Data on the Internet is no longer scarce at all, it is abundant. Just as no-one can own the air, because it is abundant, No-one can own Internet-resident Data. If you keep the data off the Internet and on a piece of paper, You can own the piece of paper that the Data is written on, and if you prevent the Data from being copied (Thus keeping it scarce), you can own that data, But the moment you make it accessible on the Internet, it becomes abundant, and out of your control.

What's worse, Modifying information has never been easier, either. Before the printing press, you were required to scrape the vellum and re-write what you wanted to change. After the printing press, you had to print another page, or, eventually, use white-out or another correction method. Now, modifying a book is easy as a few keystrokes. Images can be altered with a few mouse movements. Music can be remixed almost as easily. My work, this article, can be easily edited... Once it's out of my control. All of those copies out there are out of my control. Obviously, trying to control what is done with those copies is almost as absurd as trying to stop them from being created.

That's OK, though... Because I have no claim on those copies. They're not mine. I made the article available on the Internet, and thus abundant. The copy on your hard drive is your property now, since the data which comprises it resides on your property (Your hard drive). Were I to lay claim on them, I would be laying claim to part of your property, claiming that I can tell you how to use your property (Your hard drive). I don't think any reader of The Libertarian Enterprise would appreciate that. Since it's your property, you can do whatever you want with that copy of the article. You can save it, delete it, print it, even edit it. Though, if you do edit it, I would appreciate if you would not attempt to pass off the resultant work as being wholly mine, or wholly yours. You can, of course, if you want... But I can always prove you wrong by producing the original.

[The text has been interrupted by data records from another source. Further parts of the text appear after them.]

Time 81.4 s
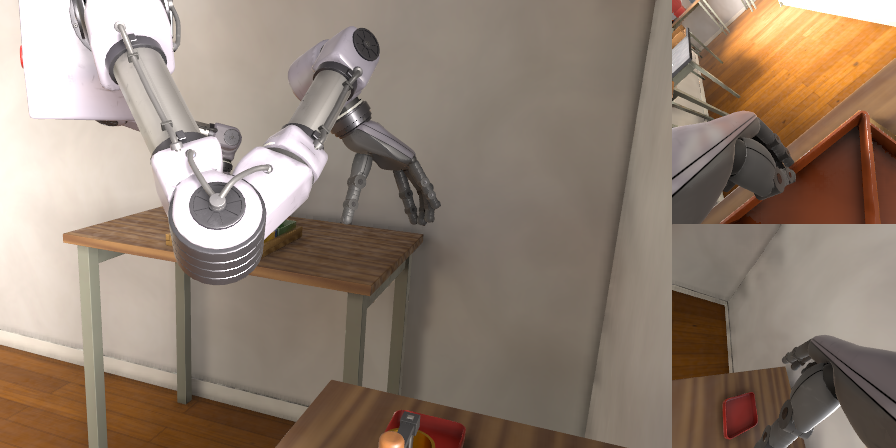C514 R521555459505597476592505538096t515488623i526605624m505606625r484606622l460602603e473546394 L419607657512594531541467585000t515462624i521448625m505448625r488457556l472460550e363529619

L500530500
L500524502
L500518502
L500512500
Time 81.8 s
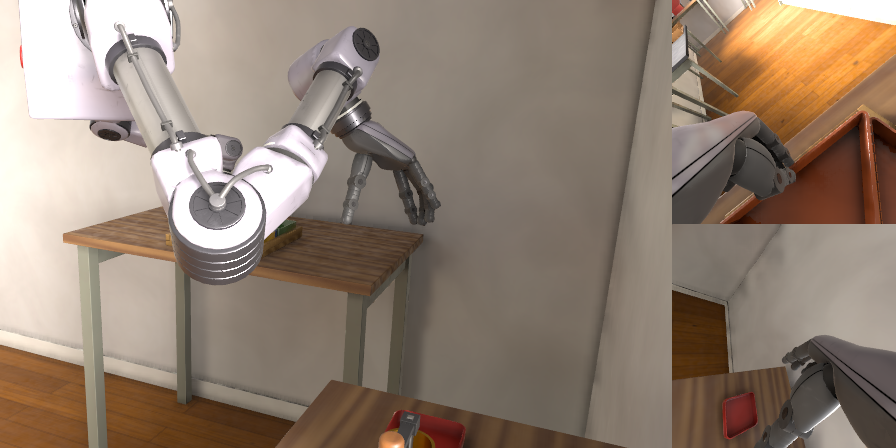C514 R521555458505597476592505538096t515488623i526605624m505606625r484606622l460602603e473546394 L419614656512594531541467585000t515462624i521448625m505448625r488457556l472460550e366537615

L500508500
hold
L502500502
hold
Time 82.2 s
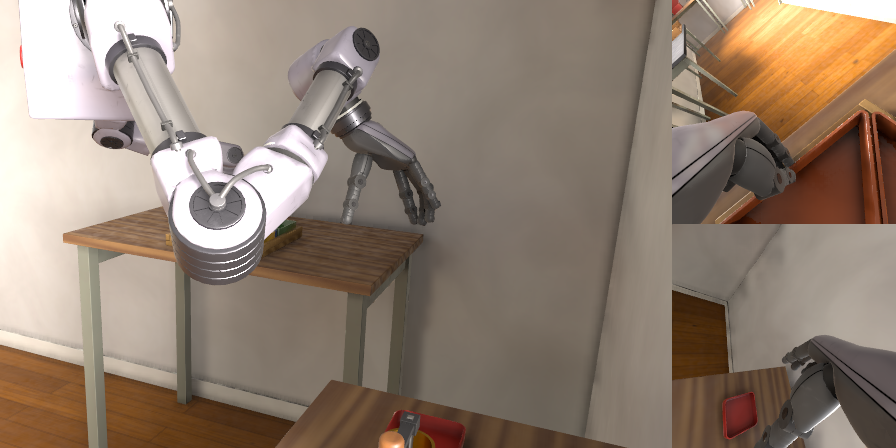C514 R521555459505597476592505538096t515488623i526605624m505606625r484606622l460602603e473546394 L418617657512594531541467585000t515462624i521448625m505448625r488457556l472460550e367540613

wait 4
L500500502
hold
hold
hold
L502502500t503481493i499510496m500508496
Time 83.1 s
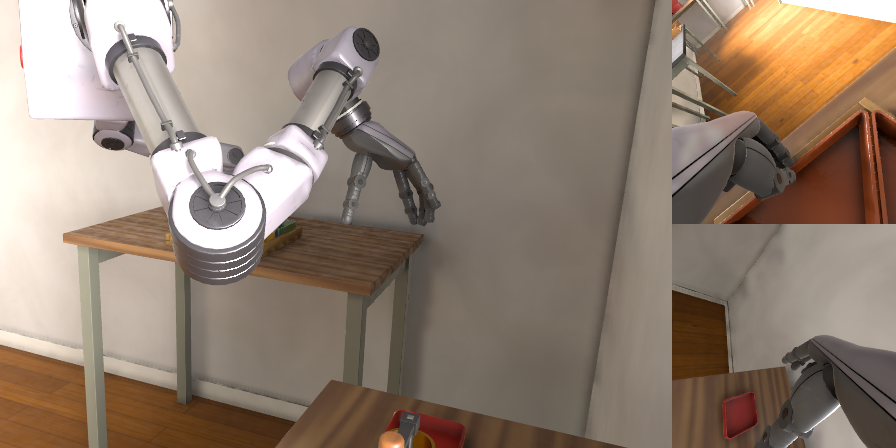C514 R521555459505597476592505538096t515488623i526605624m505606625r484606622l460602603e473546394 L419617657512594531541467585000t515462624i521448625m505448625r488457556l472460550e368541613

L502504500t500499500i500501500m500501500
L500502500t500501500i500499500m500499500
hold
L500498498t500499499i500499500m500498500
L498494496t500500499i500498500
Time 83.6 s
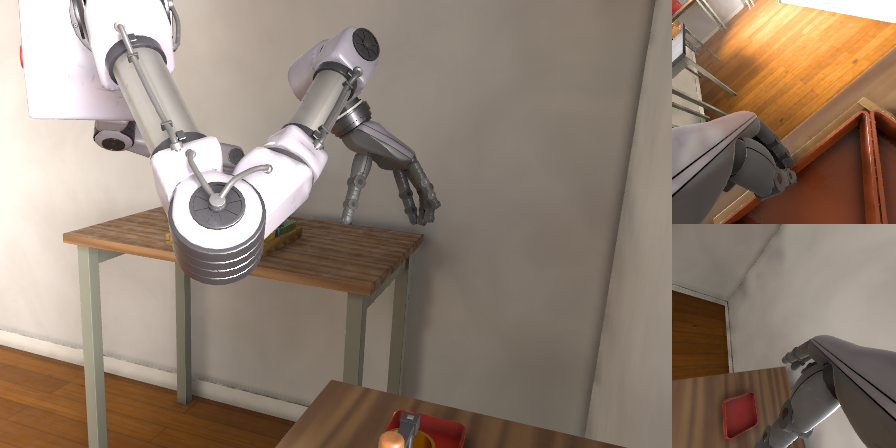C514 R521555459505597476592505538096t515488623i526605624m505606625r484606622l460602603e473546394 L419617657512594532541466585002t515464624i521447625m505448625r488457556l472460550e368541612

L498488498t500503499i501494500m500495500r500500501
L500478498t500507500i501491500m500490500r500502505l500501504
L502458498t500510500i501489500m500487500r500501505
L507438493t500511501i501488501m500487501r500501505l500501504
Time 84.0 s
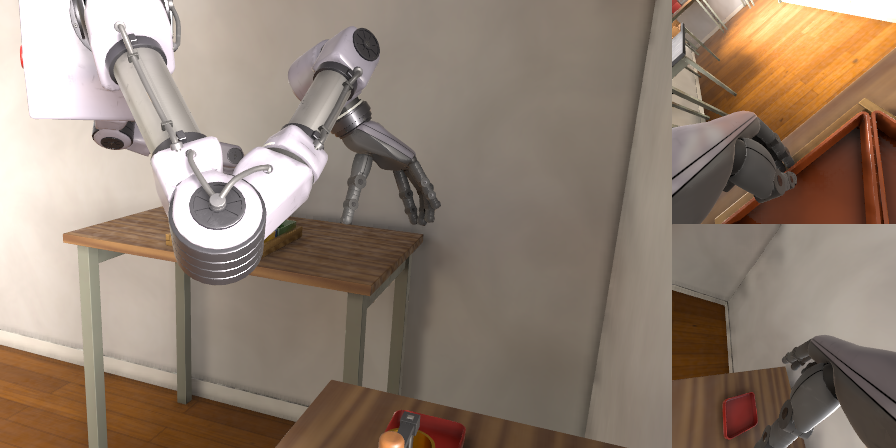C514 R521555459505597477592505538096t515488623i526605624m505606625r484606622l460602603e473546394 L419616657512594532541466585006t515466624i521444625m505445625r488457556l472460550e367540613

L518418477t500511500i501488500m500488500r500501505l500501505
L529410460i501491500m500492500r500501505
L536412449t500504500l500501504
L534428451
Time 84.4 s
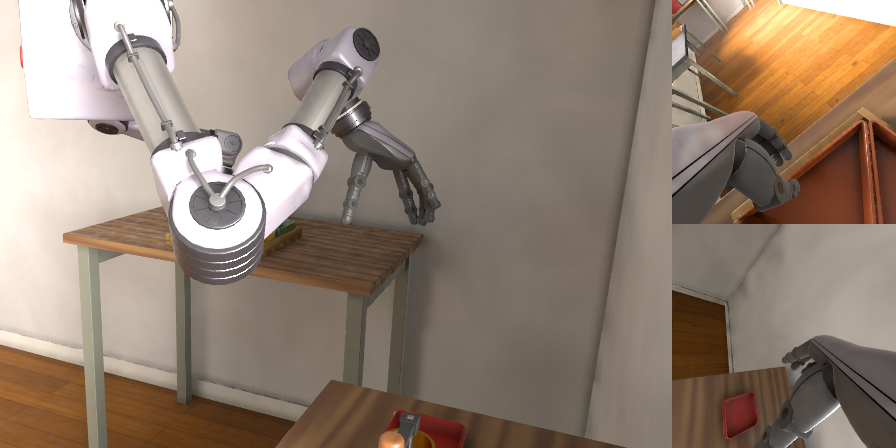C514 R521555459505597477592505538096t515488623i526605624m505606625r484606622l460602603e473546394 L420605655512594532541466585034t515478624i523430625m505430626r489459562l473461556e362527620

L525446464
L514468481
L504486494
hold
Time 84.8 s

But... How to make a buck when my work can so easily be copied, or even altered? There are many ways to profit from a good you cannot control the access to. By far, the easiest is to simply *ask*. The donation model has a long history of working very well. Ad-supported works well, too... It's the model the Internet was built on. Many content producers do well by using the Internet as a method to promote their traditional media works. Giving away your content is a great way to get an audience.

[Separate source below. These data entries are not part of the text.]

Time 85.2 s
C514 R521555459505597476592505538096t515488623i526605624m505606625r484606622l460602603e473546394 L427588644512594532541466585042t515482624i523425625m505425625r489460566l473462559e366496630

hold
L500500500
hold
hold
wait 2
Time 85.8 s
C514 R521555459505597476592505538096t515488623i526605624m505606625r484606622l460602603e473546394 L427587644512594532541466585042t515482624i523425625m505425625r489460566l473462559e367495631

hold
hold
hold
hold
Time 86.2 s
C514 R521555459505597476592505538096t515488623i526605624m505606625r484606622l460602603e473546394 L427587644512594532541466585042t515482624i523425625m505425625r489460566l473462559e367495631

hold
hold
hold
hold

On podiobooks.com, you will find several authors whose for-pay works have gotten their start by giving it away. The Solar Clipper series, by Nathan Lowell, is currently ranked on Amazon with the likes of R. A. Heinlein. Scott Sigler parlayed his free audiobook into a contract with Crown books (A division of Random House) J. C. Hutchins' wildly successful audio-book podcast was recently optioned by Warner Brothers. In addition, he's also got a deal with Discovery to help promote the second season of The Colony, as well as a book published by St. Martin's Press. Cory Doctorow, who gives away all his books online for free, does a booming business on his dead-tree format books. Jonathan Coulton calls the Internet his "Money pooping cow", which he feeds music, and out comes money.

Maybe you've never heard of any of those people. Maybe some more mainstream Examples would help? Radiohead released their 2007 album "In Rainbows" on the web only, and asked only that downloaders pay "whatever they want". Nine inch Nails Released "Ghosts I-IV" online, offering the first 9 tracks for free, in DRM-free MP3s. They sold out of their $300 limited edition package. Not "mainstream", but certainly more likely to be known in these circles, J, Neil Schulman's "Alongside Night" outsells all his other works on Amazon... And he gives that one away free online.

Content producers have found ways to still do what they love, and make a living doing it, even considering the Internet's destruction of the notion that you can control what other people do with their copies of your works. Whether or not you think IP is a viable concept for a Libertarian society, you have to acknowledge that it's an unenforceable and unnecessary one in the Internet age.